The Asian style bowl with sticky rice. An unfulfilling dinner for a true Texan. 
But oh so healthy.

We're seeing red at the Hope Outdoor Gallery and capturing it with the Sony RX10iii. 

A shot from a couple hundred feet above. Made possible with the Sony RX10iii's magic lens.





Reclining Art Tourist.


When photographers get together they talk about cameras and lenses. 
Do graffiti artists talk about various brands of spray paint? 
Maybe. Krylon seems to be the Canon of painters...


The selfie within the frame.

Artist hard at work. 

Vigilant Dog monitors commotion in the hallway. 


Escaping up the ladder and into the sky.

The other (wider) end of the Sony RX10iii lens.

The collections of masks I choose from when going out to collect on overdue invoices.




Youthful enthusiasm at the Mercado in San Antonio. 


Cooking up comfort food at the Mercado in San Antonio. 


Hmmm. Get your Frida Kahlos here?

I'm beginning to understand. It's all about the frames.

Keeping watch over the Mercado.

Does this camera make me look fat???



Majestic Theater box office detail. San Antonio. 

Remind me to pick up a payday loan on my way back to the car....

It was a black and white afternoon. Toasty hot and monochrome.


I finished with my allotted chores, my studio loose ends, and the changing of the air conditioning filters. It's not as though I needed the additional exercise having swum several rapid miles this morning, along with a bout of resistance exercises; but I felt the need to go out and embrace the heat. I also wanted to give the Zeiss Tessar 45mm f2.8 lens a second chance before I wrapped it up and sent it back to the dealer. Was the lack of snap I noticed last week something endemic to the lens or had shortcomings in my technique dealt it a losing hand?

When last I wrote about the tiny C/Y optic I was leaning heavily on hyperfocal distance settings for sharp focus. Might have worked in the old days but in the days of adapters, etc. even being a fraction of a millimeter longer or shorter than the original computed flange distance might make all the difference in the world. I traded out adapters and reminded myself to use focus magnification to confirm the efficacy of my focusing. 

Ahhh. The foibles of the tester and the testing chain... The lens is really very nice when you take the time to ensure that the focus point is where the focus point is intended to be. Short version? The lens is better than I wrote it was. It is indeed sharp and yields detailed and high resolution images. It's still not "snappy" but it performs extremely well and the slight lack of zing, vis-a-vis the most modern of lens designs, is very easily remedied in post processing. Or by increasing the contrast setting, in camera, for your Jpegs. I'm keeping the lens. I have commuted its return sentence. 

My first mistake or misstep of the year as a blogger. Tragic. 

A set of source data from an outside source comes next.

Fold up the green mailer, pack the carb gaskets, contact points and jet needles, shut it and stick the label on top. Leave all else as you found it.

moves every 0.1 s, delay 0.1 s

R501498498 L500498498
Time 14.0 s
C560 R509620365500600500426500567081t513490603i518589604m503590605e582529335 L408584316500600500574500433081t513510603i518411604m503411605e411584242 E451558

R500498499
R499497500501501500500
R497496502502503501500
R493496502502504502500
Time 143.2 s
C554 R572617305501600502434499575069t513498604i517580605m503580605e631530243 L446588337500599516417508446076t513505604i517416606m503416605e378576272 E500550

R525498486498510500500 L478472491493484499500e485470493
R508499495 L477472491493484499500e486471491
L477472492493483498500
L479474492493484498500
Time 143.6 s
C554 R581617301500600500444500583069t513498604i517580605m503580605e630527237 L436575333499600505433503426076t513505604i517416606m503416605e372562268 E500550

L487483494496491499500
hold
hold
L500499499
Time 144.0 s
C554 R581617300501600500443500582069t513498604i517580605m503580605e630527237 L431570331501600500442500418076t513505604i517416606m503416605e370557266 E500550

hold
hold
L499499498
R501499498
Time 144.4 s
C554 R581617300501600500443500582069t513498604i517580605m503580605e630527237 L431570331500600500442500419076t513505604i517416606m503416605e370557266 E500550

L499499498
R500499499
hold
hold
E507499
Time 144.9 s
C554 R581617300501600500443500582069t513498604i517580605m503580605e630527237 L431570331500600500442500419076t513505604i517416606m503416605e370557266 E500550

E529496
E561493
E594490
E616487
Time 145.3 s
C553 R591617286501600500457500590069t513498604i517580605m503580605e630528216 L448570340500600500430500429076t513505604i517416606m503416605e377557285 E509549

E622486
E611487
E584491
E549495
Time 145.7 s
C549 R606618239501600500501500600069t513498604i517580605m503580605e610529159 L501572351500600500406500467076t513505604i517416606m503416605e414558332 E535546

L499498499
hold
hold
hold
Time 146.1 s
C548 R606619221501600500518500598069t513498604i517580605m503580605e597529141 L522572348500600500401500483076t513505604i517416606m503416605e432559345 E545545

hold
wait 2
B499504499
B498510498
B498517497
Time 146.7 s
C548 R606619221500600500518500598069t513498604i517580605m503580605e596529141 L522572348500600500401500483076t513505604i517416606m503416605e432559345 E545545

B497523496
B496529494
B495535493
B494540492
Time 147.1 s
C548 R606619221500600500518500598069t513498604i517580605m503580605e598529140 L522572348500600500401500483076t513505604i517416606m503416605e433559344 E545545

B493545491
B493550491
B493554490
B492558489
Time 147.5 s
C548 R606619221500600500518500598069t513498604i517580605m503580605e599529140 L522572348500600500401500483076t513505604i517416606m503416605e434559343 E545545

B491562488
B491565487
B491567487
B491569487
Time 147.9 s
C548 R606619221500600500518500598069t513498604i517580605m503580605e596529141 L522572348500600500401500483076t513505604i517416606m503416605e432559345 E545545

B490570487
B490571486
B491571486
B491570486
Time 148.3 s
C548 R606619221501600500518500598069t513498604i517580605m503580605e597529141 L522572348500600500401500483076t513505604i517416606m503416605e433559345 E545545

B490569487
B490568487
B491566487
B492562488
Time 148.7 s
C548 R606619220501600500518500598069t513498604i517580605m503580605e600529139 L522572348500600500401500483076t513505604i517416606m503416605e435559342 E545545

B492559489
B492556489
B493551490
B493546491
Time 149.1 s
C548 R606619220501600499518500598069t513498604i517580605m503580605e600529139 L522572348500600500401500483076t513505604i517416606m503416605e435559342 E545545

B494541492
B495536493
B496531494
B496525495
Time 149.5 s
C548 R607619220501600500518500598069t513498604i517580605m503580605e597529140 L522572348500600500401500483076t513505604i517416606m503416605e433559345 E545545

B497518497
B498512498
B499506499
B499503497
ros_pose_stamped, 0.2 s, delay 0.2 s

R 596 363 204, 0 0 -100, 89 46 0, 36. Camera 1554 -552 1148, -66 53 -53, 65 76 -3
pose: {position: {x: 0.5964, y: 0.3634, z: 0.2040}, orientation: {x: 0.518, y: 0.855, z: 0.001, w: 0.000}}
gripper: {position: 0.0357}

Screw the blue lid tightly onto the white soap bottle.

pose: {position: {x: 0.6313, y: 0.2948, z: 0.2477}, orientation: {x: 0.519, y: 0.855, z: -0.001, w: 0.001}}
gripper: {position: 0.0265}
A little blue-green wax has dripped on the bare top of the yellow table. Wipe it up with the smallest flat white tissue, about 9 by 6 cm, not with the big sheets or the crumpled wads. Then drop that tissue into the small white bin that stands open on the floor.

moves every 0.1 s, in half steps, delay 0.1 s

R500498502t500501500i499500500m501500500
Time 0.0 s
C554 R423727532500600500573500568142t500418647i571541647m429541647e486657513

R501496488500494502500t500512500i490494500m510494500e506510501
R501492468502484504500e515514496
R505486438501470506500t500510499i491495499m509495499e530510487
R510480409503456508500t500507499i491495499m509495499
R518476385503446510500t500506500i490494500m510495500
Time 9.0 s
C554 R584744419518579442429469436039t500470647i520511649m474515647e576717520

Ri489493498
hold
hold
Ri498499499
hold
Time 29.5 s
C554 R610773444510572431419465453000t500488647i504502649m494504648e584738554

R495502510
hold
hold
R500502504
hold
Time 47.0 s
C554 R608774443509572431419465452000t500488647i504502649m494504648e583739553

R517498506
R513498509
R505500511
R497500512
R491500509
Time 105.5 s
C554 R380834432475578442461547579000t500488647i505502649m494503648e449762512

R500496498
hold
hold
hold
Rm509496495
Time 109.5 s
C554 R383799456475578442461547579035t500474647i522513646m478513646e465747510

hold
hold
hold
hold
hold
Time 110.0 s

It was well over one hundred degrees at 2:30pm and the radio weatherman claimed that the "heat index" was hovering around one hundred seven. I had the wide brim hat but I left the house with a  short sleeved technical shirt. By the time I'd walked a couple of blocks I found myself wanting a long sleeve version. The less burned you get the cooler you are later in the day. No heat radiating from burned skin...

I ducked into REI (Outdoor and camping equipment store) and found a medium, long sleeve, REI Sahara technical shirt, with an SPF of 50, on the clearance rack. I also bought a bandana which I soaked in the store's water fountain and wrapped around my neck. Newly configured, I headed back out to resume the walk. The new combination was effective and I did not succumb to the heat, even though I spent a good amount of time in the blacktop heat sink of downtown. 

The images are secondary today to the walk. I wanted the camera in my hand and I wanted to re-test the lens but mostly I did not want to capitulate to the Texas weather. And I was not the only one. There were hardy souls all around, running, biking, shopping and even drinking outside on sun-drenched bar patios. 

We've had 15 or 20 days of temperatures over 100 but I stopped complaining about the weather after my recent trip to Baton Rouge. They had similar temperatures but the humidity seemed permanently stuck at a zillion. It was a nice afternoon for a walk.